UE celebra a vitória do ‘não’ em plebiscito escocês

Bloco europeu temia que independência da Escócia da Grã-Bretanha estimulasse movimentos separatistas 

Andrei Netto, ENVIADO ESPECIAL A EDIMBURGO, O Estado de S. Paulo

20 de setembro de 2014 | 00h39

Líderes políticos da União Europeia, chefes de Estado e de governo de França, Alemanha e Itália e até a direção da Organização do Tratado do Atlântico Norte (Otan) celebraram o resultado do plebiscito na Grã-Bretanha, que na quinta-feira, 18, deu vitória aos unionistas frente aos que defendiam a independência da Escócia. O alívio se deu pelo receio de que a secessão impulsionasse movimentos separatistas em outras regiões do continente, o que poderia ter efeitos colaterais sobre o mercado comum e a defesa militar.

Os cumprimentos ao premiê britânico, David Cameron, foram precedidos de uma avaliação sombria a respeito do plebiscito. Na quinta-feira, quando as urnas ainda estavam abertas, o presidente da França, François Hollande, atribuiu a necessidade de plebiscito a forças de “desconstrução” da União Europeia. “Eis o que se produz neste momento, essa conjugação de forças centrífugas que acabaram por perder o que era o espírito europeu”, advertiu, referindo-se ao movimento nacionalista na Escócia. “Entramos, e se trata de um perigo, em um processo de desconstrução, não só da União Europeia, mas dos Estados em si.”

Matteo Renzi, primeiro-ministro da Itália, celebrou o fato de que o resultado do plebiscito permitiu à Grã-Bretanha manter seus quatro países, Inglaterra, Escócia, País de Gales e Irlanda do Norte, no interior do mercado comum e do projeto europeu. 

Na Alemanha, a chancelaria parabenizou Cameron pelo resultado, mas fez questão de destacar as diferenças do caso escocês e o da região da Catalunha, na Espanha.

Mas a instituição que teve mais motivos para respirar aliviada foi a própria União Europeia. Há 30 meses, quando a ideia do plebiscito veio à tona na Grã-Bretanha, Bruxelas analisava o risco e temia um efeito cascata nos demais movimentos separatistas europeus, imaginando que eles pudessem ser inspirados por Edimburgo. 

O ainda presidente da Comissão Europeia, José Manuel Durão Barroso, festejou o resultado como um voto de confiança em “uma Europa mais forte, unida e aberta”. 
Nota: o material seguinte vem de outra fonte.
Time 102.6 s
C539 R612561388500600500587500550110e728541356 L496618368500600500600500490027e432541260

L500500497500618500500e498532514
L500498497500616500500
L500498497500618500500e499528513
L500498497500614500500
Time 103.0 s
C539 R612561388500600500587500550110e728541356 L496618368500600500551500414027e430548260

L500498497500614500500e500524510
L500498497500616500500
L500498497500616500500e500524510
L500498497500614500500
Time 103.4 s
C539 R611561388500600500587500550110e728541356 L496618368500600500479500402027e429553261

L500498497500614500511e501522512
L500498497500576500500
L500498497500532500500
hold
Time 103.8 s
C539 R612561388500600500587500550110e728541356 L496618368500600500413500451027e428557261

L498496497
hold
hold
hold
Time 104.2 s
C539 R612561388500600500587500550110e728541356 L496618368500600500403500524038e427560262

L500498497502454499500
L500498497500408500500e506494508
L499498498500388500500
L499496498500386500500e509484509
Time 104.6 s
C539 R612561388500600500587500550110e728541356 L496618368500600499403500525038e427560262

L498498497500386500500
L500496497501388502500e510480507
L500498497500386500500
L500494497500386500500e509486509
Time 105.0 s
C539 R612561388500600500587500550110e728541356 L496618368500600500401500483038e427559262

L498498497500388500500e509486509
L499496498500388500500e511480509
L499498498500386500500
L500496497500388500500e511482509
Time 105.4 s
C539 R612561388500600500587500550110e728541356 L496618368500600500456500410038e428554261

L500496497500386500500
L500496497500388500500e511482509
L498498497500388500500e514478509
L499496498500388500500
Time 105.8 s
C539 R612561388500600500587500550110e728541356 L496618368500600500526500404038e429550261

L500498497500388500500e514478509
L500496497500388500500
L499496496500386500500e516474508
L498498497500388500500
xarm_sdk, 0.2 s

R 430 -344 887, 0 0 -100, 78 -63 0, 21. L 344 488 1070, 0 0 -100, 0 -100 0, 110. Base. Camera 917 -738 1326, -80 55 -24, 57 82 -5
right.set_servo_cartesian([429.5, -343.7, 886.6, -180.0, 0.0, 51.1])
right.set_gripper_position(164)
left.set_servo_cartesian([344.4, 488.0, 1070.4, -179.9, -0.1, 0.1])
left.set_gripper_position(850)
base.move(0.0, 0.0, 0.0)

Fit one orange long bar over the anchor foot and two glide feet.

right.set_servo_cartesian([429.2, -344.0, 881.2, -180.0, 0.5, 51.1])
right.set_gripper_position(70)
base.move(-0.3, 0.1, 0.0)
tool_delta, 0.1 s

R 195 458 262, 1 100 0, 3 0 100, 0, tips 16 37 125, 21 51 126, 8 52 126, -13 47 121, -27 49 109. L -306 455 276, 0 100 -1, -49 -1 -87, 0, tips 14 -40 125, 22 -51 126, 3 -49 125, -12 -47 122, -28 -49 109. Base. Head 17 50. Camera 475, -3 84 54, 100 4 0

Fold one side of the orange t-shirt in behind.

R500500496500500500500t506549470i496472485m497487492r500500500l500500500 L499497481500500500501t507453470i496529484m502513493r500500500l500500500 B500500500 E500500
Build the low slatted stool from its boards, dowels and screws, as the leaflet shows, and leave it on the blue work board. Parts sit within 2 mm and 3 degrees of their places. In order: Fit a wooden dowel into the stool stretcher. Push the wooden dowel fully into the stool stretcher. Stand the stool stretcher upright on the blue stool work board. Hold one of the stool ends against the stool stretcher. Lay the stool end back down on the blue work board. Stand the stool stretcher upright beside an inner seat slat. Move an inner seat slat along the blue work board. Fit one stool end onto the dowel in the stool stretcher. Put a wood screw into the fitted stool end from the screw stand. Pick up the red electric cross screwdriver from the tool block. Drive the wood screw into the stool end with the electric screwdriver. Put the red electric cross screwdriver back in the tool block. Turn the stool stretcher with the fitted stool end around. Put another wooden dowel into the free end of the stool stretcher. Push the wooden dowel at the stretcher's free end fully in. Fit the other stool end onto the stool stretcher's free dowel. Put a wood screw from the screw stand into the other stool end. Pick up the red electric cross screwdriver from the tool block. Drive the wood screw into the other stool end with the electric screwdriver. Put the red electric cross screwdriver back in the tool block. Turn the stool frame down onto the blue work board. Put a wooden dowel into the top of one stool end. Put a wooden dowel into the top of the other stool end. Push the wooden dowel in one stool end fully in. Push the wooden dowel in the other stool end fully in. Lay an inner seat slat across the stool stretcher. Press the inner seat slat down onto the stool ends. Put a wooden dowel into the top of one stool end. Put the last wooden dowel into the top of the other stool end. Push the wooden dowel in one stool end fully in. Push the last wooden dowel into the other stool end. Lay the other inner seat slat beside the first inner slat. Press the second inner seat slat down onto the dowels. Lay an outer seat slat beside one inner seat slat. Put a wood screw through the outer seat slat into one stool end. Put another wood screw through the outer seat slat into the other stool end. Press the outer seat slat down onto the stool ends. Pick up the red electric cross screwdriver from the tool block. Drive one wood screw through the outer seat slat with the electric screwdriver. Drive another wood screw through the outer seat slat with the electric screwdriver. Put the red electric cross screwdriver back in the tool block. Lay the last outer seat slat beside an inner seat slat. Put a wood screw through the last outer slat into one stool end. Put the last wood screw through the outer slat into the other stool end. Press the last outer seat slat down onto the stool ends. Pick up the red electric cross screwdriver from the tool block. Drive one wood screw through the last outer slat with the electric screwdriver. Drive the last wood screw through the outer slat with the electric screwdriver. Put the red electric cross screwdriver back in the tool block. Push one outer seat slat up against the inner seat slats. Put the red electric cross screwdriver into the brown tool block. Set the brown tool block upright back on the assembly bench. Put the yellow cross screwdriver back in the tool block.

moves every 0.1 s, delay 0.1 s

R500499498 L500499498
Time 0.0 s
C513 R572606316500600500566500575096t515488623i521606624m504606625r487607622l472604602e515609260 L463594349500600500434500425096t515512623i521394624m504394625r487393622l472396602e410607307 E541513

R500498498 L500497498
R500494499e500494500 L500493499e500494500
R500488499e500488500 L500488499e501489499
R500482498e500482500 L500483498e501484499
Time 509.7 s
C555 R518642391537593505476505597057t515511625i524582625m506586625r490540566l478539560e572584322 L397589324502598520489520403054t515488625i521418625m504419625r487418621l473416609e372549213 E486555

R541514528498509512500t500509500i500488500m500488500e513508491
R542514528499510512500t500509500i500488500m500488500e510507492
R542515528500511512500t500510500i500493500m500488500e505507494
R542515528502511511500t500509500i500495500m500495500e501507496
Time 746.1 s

“Durante o debate destes anos o governo e o povo escocês reafirmaram várias vezes seu engajamento em relação à Europa”, destacou Barroso, agora elogiando a intenção da Escócia de se manter como país-membro da UE independente do resultado.

E, em tempos de ressurgimento de Guerra Fria e de conflitos militares nas fronteiras da Europa, entre a Rússia e a Ucrânia, o secretário-geral da Otan, Anders Fogh Rasmussen, enviou seus cumprimentos a Cameron, aliviado com o fato de que o comando militar da Ilha da Grã-Bretanha seguirá unificado, e protegida pelo arsenal britânico de dissuasão nuclear, até mesmo no Mar do Norte, foco crescente de tensões em razão de suas potenciais jazidas energéticas, pelo trânsito marítimo e a localização estratégica.